Resilience Bites #3 - What the Internet said last month!
Feb 28, 2025
In this February edition of Resilience Bites, I’ve curated a selection of noteworthy discussions and findings related to resilience from this past month.
I hope you find these highlights insightful and that they inspire you to explore the world of resilience engineering further.
My 'coups de cœur' have one ❤️ or two next to it.
Happy reading!
Blogs highlights
How Monzo Bank Built a Cost-Effective, Unorthodox Backup System to Ensure Resilient Banking by Eran Stiller ❤️
Such a great example of heterogeneous redundancy. It is not a new idea, but seeing it implemented and used in real is awesome, so thanks for sharing.
Here is a great paper on the topic applied to circuit boards. The principle is the same, though.
Chaos Engineering in the Age of AI: Surfacing Hidden Complexity by Adrian Hornsby
“The rise of AI in software development presents a fascinating paradox. While AI tools make it easier than ever to generate complex systems rapidly, they also make it harder to understand how these systems actually work.“
MTTR Is (Still) Lying to You ❤️ by Courtney Nash
“Software organizations tend to value measurement, iteration, and improvement based on data. These are great things for an organization to focus on; however, this has led to an industry practice of calculating and tracking Mean Time to Resolve, or MTTR. While it’s understandable to want to have a clear metric for tracking incident resolution, MTTR is problematic for a number of reasons. “
When AI Makes the Call - Questions About Meta-Operators and System Responsibility by Adrian Hornsby
“As AI increasingly helps us build complex software systems, a new type of tool is emerging: AI meta-operators. Meta-operators are AI agents designed to supervise and manage other AI systems and software. “
Best Simple System for Now ❤️by Daniel Terhorst-North
“The Best Simple System for Now is the simplest system that meets the needs of the product right now, written to an appropriate standard. It has no extraneous or over-engineered code, and any code it does have is exactly as robust and reliable as it needs to be, neither more nor less.”
Investing in chaos engineering as a strategic necessity ❤️❤️ by Adrian Hornsby
I am really proud of that one.

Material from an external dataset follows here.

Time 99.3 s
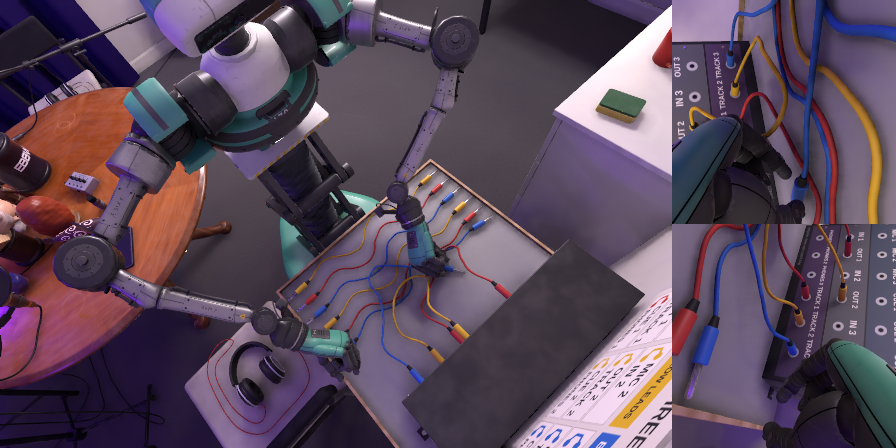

It is long but it is the culmination of a decade worth of chaos engineering.
DORA scenario testing with AWS Fault Injection Service ❤️ by Haresh Nandwani and Adrian Hornsby
“This blog post outlines how you can use AWS Fault Injection Service (FIS) to support the DORA requirements around scenario-based testing through a structured, iterative process of identifying failure scenarios, planning and executing chaos engineering experiments, reporting on the results, and using the information learned to improve operational resilience.”
Most Companies Experience Weekly Outages: The State of Resilience 2025 Report by Rafal Gancarz
“According to The State of Resilience 2025 Report, published by Cockroach Labs, outages are commonplace in most organizations, with 55% of companies reporting weekly and 14% reporting daily outages. Staggering 100% of survey participants experienced revenue losses due to outages, with some companies (8%) reporting losses of USD 1 million or higher over the last 12 months.”
How Locking, Saturation and CDN Network Issues Brought down Canva ❤️ by Renato Losio
“The Canva engineering team recently published their post-mortem on the outage they experienced last November, detailing the API Gateway failure and the lessons learned during the incident.“
Restrict Mutability of State: When it is not necessary to change, it is necessary not to change by Kevlin Henney
“What appears at first to be a trivial observation turns out to be a subtly important one: a great many software defects arise from the (incorrect) modification of state. It follows from this that if there is less opportunity for code to change state, there will be fewer defects that arise from state change!”
You’re missing your near misses ❤️ by Lorin Hochstein
“Because most of our incidents are novel, and because near misses are a source of insight about novel future incidents, if we are serious about wanting to improve reliability, we should be treating our near misses as first-class entities, the way we do with incidents.”
Resilience: some key ingredients ❤️by Lorin Hochstein
“Brian Marick posted on Mastodon the other day about resilience in the context of governmental efficiency. Reading that inspired me to write about some more general observations about resilience.”
Briefs from the social web
Tudor Girba - “If you denote your system as legacy, chances are you perceive it as an impediment from a business point of view. Well, your legacy can become an opportunity.”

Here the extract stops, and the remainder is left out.